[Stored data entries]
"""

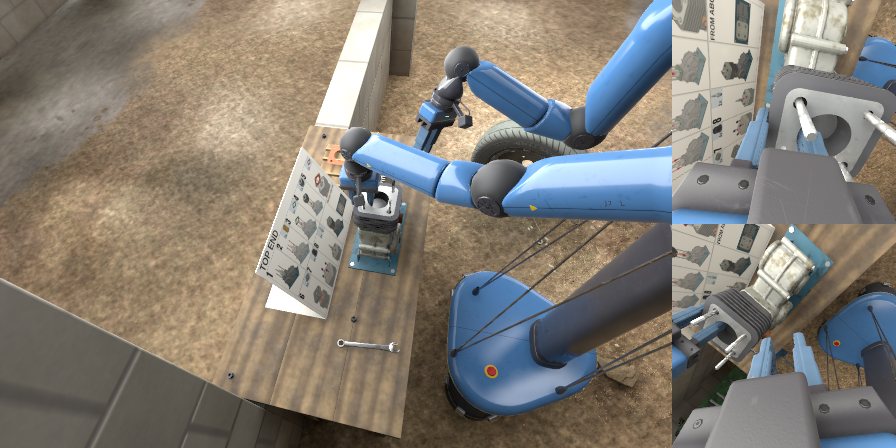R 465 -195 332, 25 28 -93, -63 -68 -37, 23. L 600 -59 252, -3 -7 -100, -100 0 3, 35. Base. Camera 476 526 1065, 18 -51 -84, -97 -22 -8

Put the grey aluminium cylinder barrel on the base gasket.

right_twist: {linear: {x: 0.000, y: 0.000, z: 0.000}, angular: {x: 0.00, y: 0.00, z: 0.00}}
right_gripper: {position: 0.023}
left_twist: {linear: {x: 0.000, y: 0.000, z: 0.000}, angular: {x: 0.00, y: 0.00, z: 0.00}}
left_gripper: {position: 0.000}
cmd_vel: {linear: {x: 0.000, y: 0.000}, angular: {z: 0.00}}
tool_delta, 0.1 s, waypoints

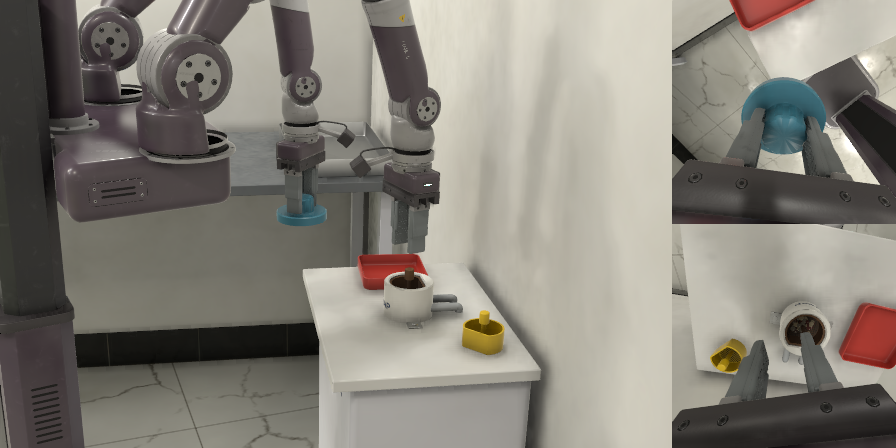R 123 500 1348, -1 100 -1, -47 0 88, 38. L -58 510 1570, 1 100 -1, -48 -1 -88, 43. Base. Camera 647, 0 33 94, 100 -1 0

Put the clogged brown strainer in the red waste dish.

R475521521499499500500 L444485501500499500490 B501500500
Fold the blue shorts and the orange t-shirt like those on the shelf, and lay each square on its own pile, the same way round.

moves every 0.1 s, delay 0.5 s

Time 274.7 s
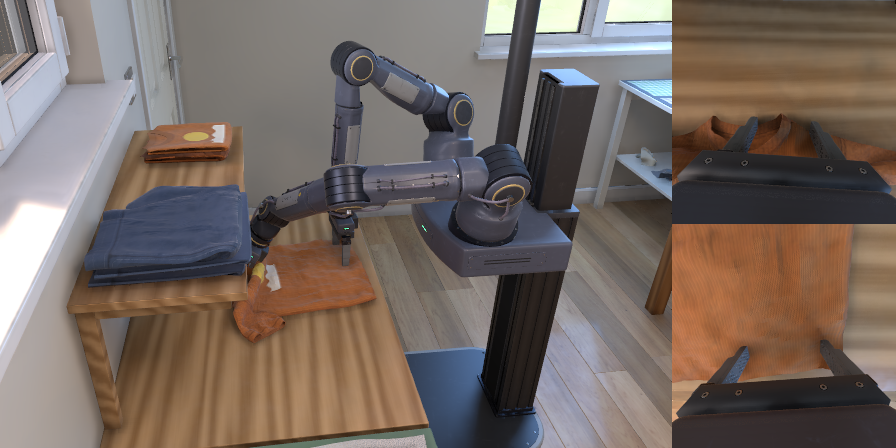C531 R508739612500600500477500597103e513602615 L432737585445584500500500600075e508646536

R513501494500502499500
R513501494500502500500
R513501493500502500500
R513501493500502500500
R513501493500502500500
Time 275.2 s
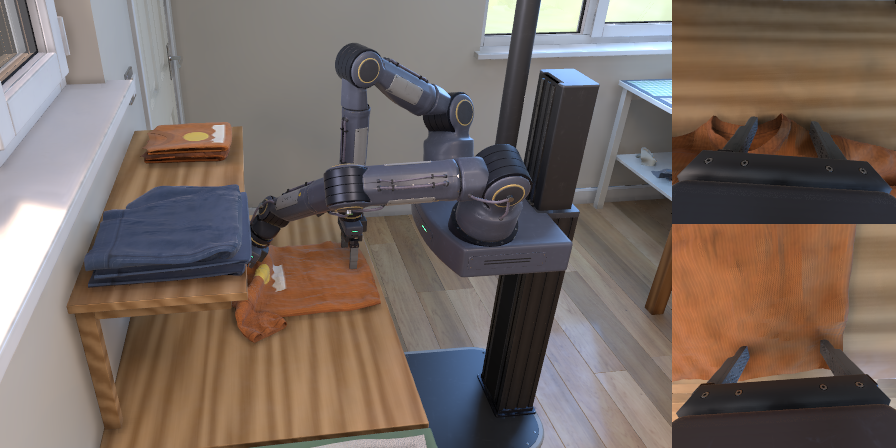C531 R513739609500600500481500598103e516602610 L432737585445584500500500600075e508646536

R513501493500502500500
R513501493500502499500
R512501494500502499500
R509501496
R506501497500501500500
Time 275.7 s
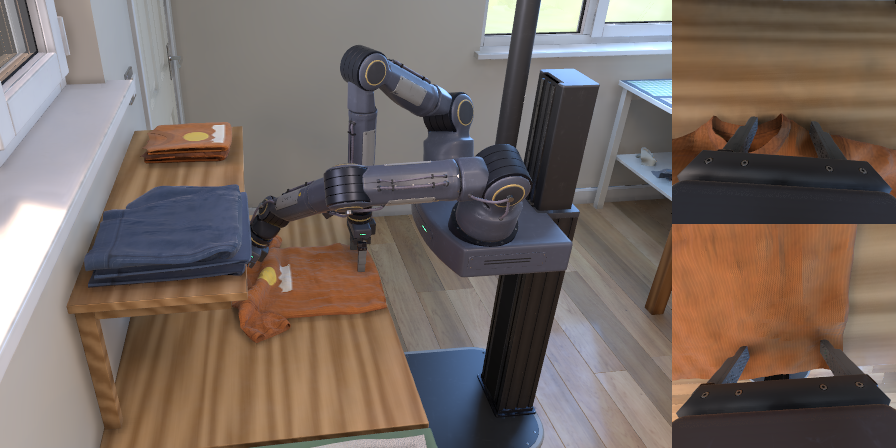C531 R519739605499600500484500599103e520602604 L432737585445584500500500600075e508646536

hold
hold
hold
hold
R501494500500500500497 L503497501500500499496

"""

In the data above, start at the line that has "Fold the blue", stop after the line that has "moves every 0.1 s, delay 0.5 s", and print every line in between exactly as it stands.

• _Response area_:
Fold the blue shorts and the orange t-shirt like those on the shelf, and lay each square on its own pile, the same way round.

moves every 0.1 s, delay 0.5 s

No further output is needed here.